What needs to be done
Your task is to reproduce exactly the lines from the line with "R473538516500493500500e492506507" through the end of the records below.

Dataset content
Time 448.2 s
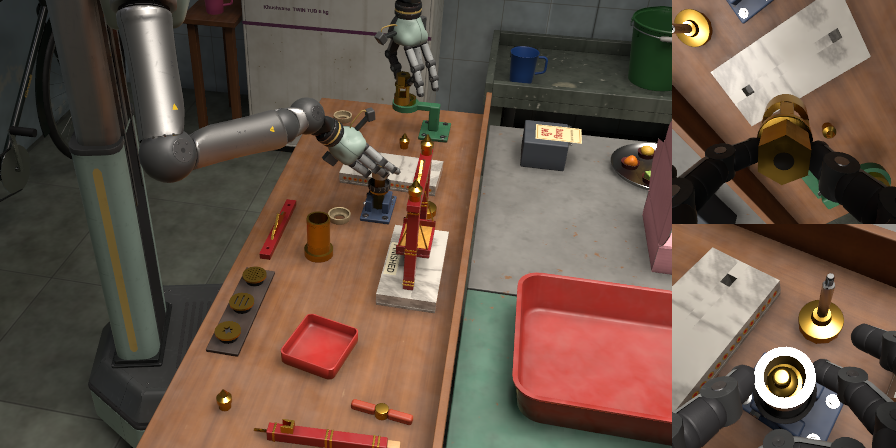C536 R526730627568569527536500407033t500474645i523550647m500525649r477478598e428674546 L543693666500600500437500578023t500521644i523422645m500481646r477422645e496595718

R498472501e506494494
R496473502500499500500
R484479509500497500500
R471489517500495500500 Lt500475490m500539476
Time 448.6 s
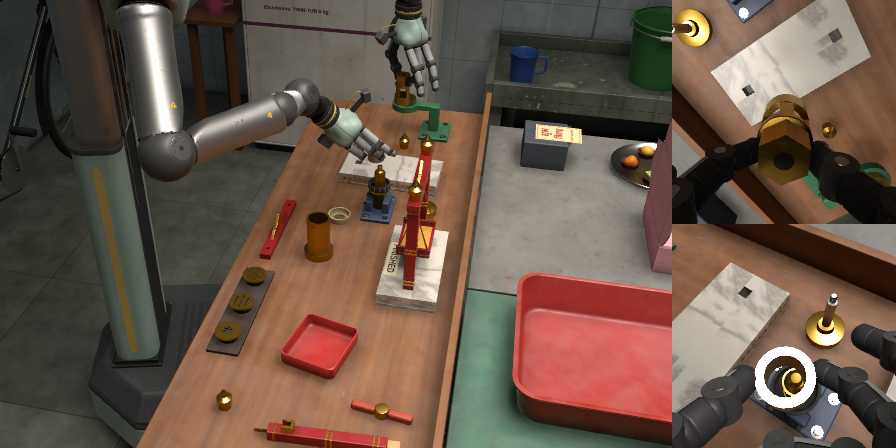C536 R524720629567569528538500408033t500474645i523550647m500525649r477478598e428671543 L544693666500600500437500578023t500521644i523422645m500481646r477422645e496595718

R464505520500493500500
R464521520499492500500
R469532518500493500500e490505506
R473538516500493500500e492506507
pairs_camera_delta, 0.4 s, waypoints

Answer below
R473538516500493500500e492506507
pairs_camera_delta, 0.4 s, waypoints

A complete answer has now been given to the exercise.